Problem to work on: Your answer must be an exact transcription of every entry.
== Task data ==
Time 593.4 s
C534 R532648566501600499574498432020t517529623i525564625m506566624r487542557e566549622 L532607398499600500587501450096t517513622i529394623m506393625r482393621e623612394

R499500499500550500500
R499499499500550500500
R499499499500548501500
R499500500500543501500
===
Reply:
Time 593.4 s
C534 R532648566501600499574498432020t517529623i525564625m506566624r487542557e566549622 L532607398499600500587501450096t517513622i529394623m506393625r482393621e623612394

R499500499500550500500
R499499499500550500500
R499499499500548501500
R499500500500543501500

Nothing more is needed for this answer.